Much commercial property is also at risk of default. Other levels of government face the same basic problem of diminishing revenue, so State and Federal support to the people will be reduced. Burdens will shift to City Hall. To preserve our quality of life as City Hall necessarily shrinks, our people will have to step forward and do more for each other and our communities. We need a City Council that trusts and supports the people to do good for each other. The Council must finally follow its priorities and properly provide basics first. City Hall must support economic activity, not drive it. This an opportunity to return power to our people and our neighborhoods.

6.  Is city zoning adequate, or should it be altered? How would you see this affect retail, neighborhoods, business development, etc.?

Our city has adopted a vision for smart growth in a mature urban environment. It’s called the Minneapolis Plan, and current zoning does not accurately reflect it. Zoning should be updated to align with our vision. Our greatest asset is our people, and we must make room for more of them. This means density, and it’s in the Plan. Unfortunately, many folks fear density. Neighbors and neighborhoods must understand that there is good density. Sustainability depends on it. Retail flourishes with more customers close by. Jobs are created by the investment that follows growing populations. We can grow without overwhelming our quality of life. I believe there is room for everybody. The Plan preserves the traditional fabric of our neighborhoods by increasing density only along transport corridors. People must be empowered to determine how much and how fast, but keeping our big-city amenities depends on growth. Smart rezoning can guide and inspire that needed growth.

7.  What are your ideas to increase city revenues and decrease city expenses?

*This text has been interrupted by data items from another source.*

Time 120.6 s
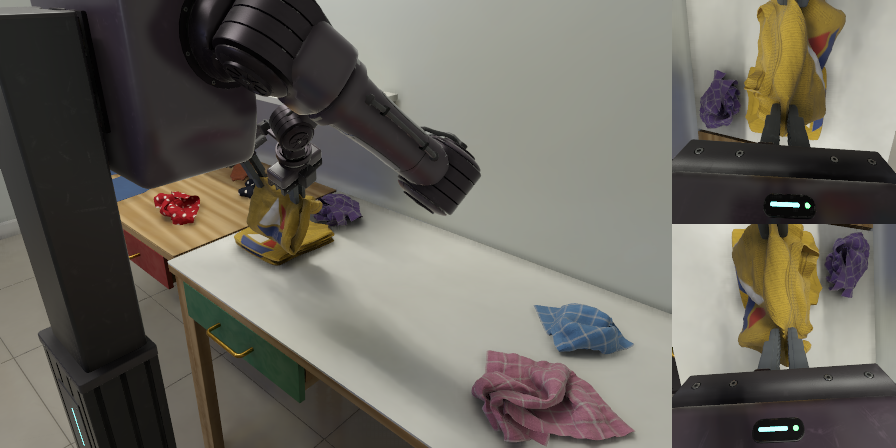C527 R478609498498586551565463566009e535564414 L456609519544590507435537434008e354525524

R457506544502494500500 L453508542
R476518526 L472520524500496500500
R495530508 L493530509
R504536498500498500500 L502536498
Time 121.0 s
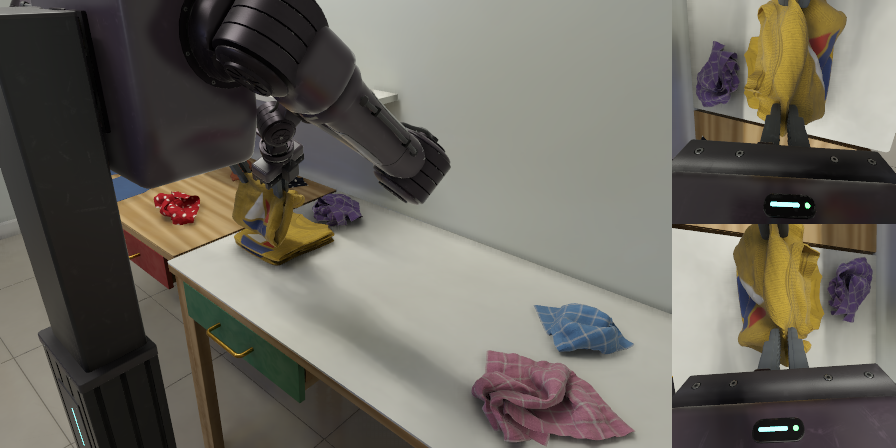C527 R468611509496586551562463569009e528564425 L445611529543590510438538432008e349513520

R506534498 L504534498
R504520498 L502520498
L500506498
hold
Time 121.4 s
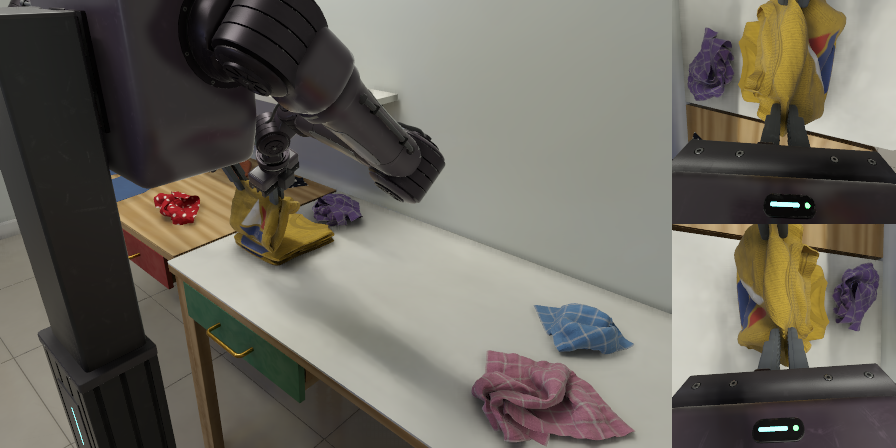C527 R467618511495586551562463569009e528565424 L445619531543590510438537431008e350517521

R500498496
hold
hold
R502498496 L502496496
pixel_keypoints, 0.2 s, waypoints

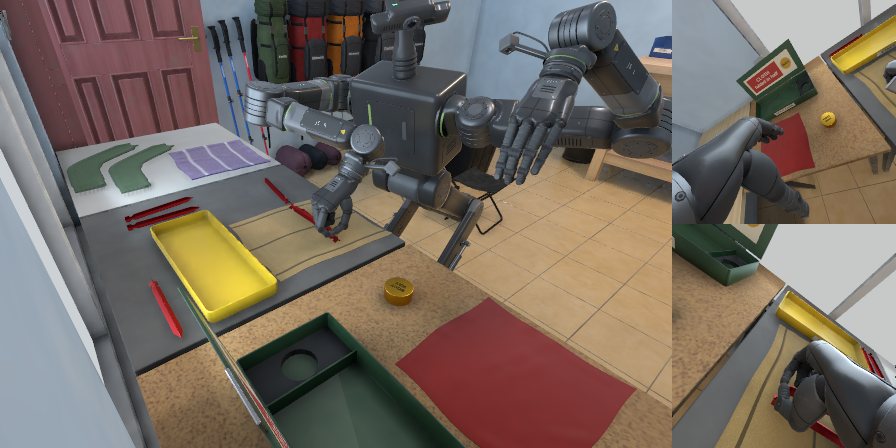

We can decrease City Hall’s financial footprint on the public by electing a government that tackles basics first. City Hall’s job is to provide infrastructure, to protect us, and to enforce our obligations. Development is not a core service. Let’s unwind CPED and empower community-based development. Entertainment is not a core service. Let’s sell Target Center and retire the debt. Tourism is not a core service. Let’s look at selling the Convention Center. With a few bold strokes, we can shrink City Hall by $200M (about 15%). Costs should be paid by those who benefit. We all benefit from core services. But if policing downtown crowds leaves our neighborhoods unprotected, and if rebuilding downtown streets means potholes everywhere else, we have to find a better balance. Entertainment taxes on large venues and targeted use taxes can help. Vacant properties also wrongly shift burdens. Let’s fight blight by taxing property that’s used well below what zoning allows.

We were allowed a given number of characters for each response. I used all the space they offered. The strange numbering of the questions (there’s no #3 or #4) is how the LWVMN set things up.